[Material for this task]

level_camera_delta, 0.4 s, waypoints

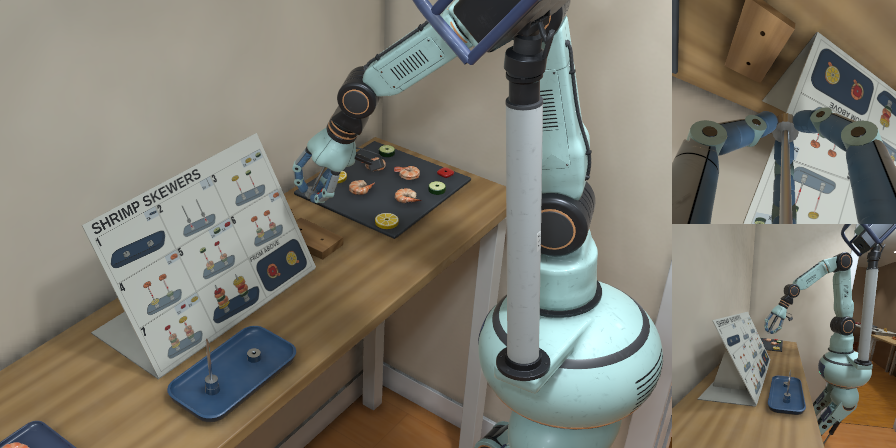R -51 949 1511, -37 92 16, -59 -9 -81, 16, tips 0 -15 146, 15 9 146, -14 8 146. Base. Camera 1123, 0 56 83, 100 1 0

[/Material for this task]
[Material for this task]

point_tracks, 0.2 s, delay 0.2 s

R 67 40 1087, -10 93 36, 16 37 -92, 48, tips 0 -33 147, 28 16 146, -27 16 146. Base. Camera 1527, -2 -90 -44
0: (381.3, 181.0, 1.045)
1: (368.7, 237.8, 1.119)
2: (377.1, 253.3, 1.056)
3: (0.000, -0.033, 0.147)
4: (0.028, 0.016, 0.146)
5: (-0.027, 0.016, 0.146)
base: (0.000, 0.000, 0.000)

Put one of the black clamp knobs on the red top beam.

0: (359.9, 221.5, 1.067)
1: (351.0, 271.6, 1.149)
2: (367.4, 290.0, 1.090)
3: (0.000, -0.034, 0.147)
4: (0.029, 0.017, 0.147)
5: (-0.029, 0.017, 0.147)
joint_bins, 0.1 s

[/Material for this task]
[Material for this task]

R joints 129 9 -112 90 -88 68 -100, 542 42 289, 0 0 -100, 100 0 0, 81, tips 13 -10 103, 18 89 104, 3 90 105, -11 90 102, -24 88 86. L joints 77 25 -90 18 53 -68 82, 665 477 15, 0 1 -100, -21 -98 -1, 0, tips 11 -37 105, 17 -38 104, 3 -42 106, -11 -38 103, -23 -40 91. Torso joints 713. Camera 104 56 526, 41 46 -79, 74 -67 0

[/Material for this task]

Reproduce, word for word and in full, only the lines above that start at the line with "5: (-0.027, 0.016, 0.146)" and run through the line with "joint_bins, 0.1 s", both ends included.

5: (-0.027, 0.016, 0.146)
base: (0.000, 0.000, 0.000)

Put one of the black clamp knobs on the red top beam.

0: (359.9, 221.5, 1.067)
1: (351.0, 271.6, 1.149)
2: (367.4, 290.0, 1.090)
3: (0.000, -0.034, 0.147)
4: (0.029, 0.017, 0.147)
5: (-0.029, 0.017, 0.147)
joint_bins, 0.1 s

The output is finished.